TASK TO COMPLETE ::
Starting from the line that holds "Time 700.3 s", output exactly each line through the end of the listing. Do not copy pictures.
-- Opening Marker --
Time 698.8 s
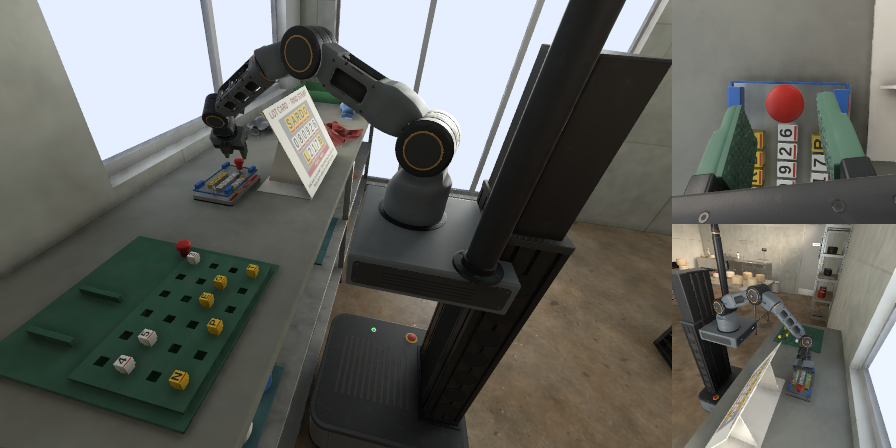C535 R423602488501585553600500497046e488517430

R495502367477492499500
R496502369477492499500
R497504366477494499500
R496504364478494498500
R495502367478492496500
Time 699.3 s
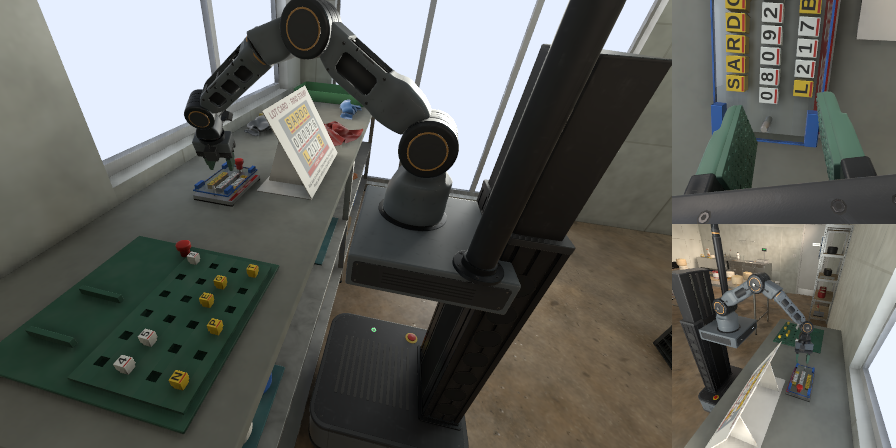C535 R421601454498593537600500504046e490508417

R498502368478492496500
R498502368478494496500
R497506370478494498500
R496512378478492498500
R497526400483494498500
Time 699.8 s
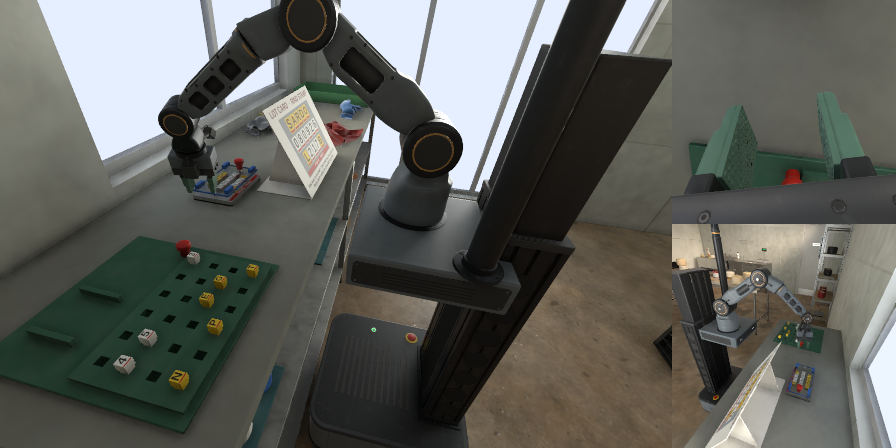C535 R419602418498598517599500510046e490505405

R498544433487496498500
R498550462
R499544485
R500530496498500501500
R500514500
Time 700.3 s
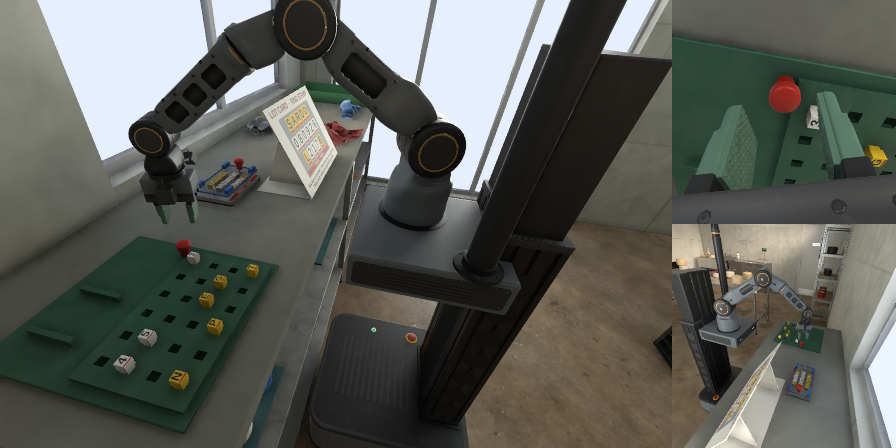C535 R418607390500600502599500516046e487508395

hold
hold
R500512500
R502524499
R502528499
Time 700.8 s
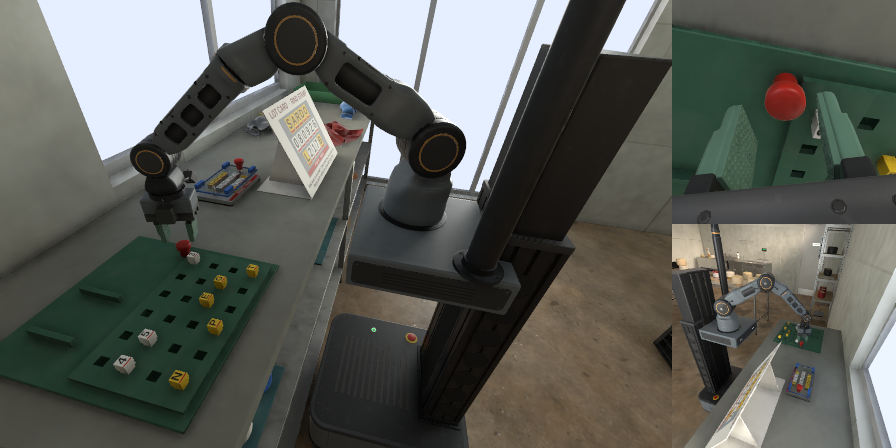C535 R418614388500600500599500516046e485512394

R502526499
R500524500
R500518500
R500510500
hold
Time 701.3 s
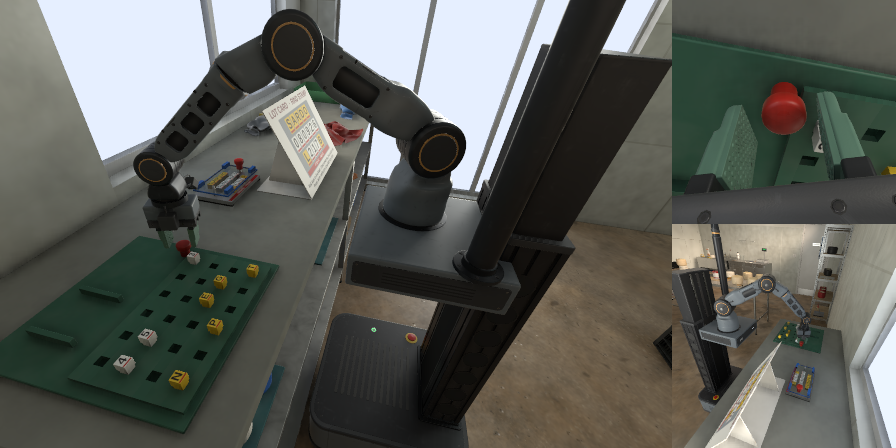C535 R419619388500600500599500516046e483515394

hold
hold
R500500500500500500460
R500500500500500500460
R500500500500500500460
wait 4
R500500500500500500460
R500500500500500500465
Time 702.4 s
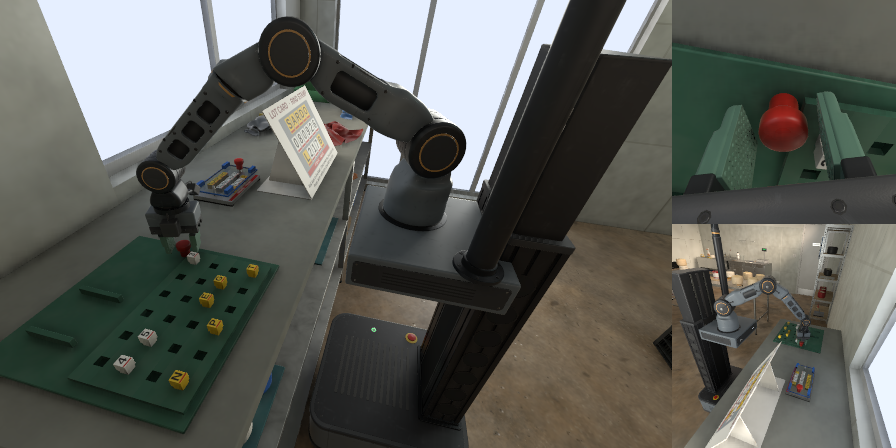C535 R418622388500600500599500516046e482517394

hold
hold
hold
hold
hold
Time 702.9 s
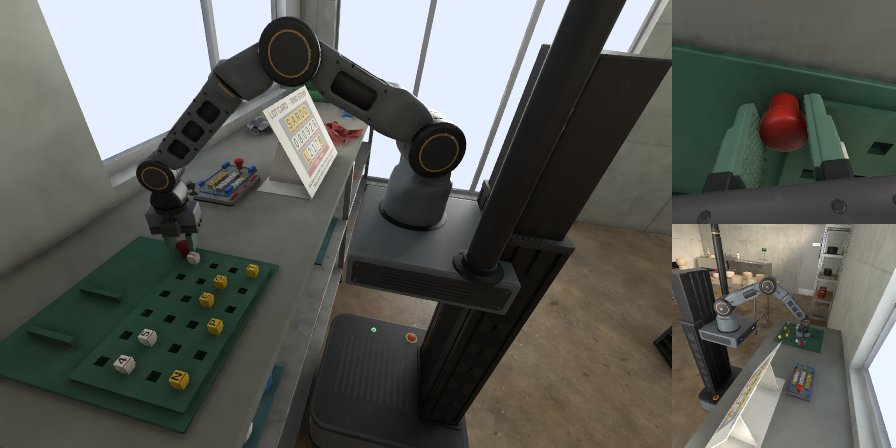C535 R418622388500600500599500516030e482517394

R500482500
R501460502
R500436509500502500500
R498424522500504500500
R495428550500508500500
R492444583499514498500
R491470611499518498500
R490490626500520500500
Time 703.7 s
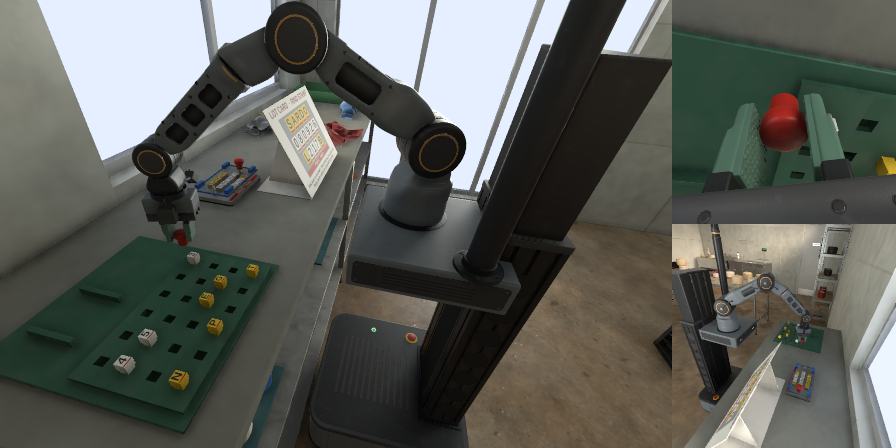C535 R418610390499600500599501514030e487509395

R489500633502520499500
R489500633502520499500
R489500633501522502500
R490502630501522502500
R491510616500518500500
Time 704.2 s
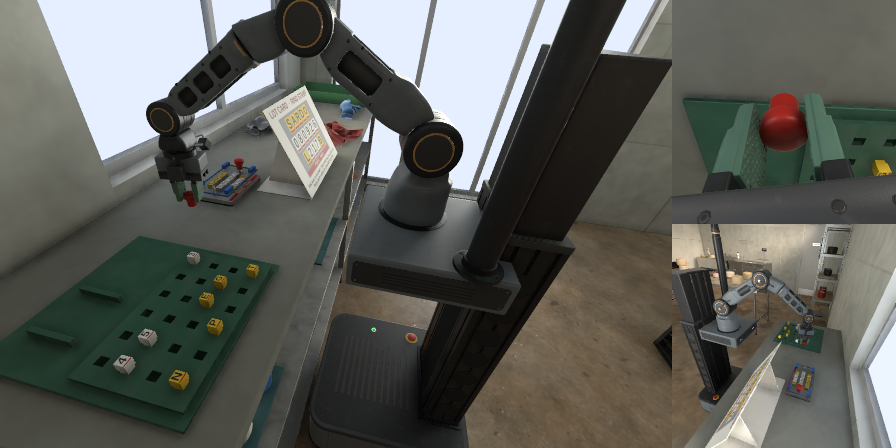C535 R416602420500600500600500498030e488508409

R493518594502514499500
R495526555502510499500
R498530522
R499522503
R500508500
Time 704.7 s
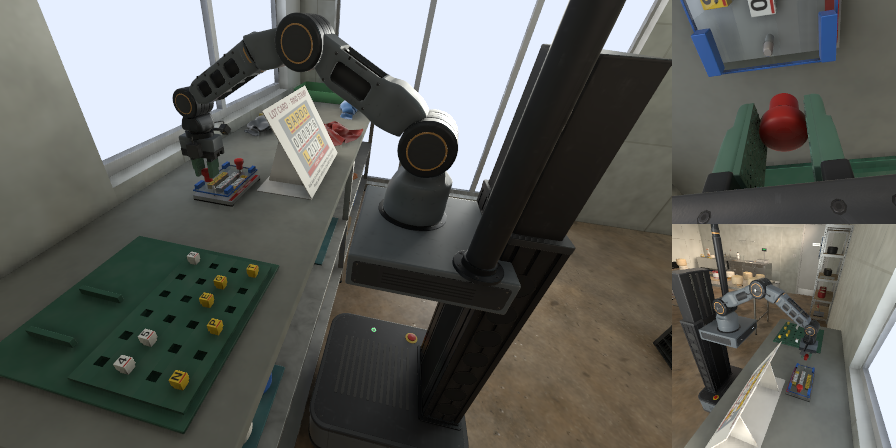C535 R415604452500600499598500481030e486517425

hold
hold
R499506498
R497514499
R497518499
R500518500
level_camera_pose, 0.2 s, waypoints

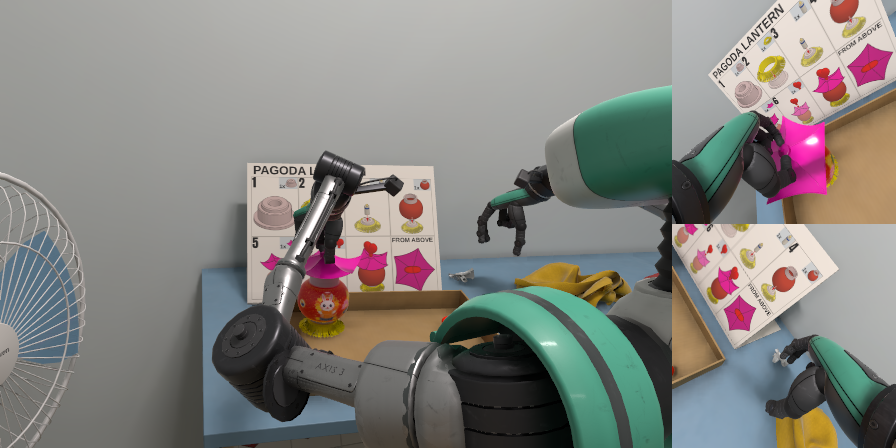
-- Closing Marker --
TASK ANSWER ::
Time 700.3 s
C535 R418607390500600502599500516046e487508395

hold
hold
R500512500
R502524499
R502528499
Time 700.8 s
C535 R418614388500600500599500516046e485512394

R502526499
R500524500
R500518500
R500510500
hold
Time 701.3 s
C535 R419619388500600500599500516046e483515394

hold
hold
R500500500500500500460
R500500500500500500460
R500500500500500500460
wait 4
R500500500500500500460
R500500500500500500465
Time 702.4 s
C535 R418622388500600500599500516046e482517394

hold
hold
hold
hold
hold
Time 702.9 s
C535 R418622388500600500599500516030e482517394

R500482500
R501460502
R500436509500502500500
R498424522500504500500
R495428550500508500500
R492444583499514498500
R491470611499518498500
R490490626500520500500
Time 703.7 s
C535 R418610390499600500599501514030e487509395

R489500633502520499500
R489500633502520499500
R489500633501522502500
R490502630501522502500
R491510616500518500500
Time 704.2 s
C535 R416602420500600500600500498030e488508409

R493518594502514499500
R495526555502510499500
R498530522
R499522503
R500508500
Time 704.7 s
C535 R415604452500600499598500481030e486517425

hold
hold
R499506498
R497514499
R497518499
R500518500
level_camera_pose, 0.2 s, waypoints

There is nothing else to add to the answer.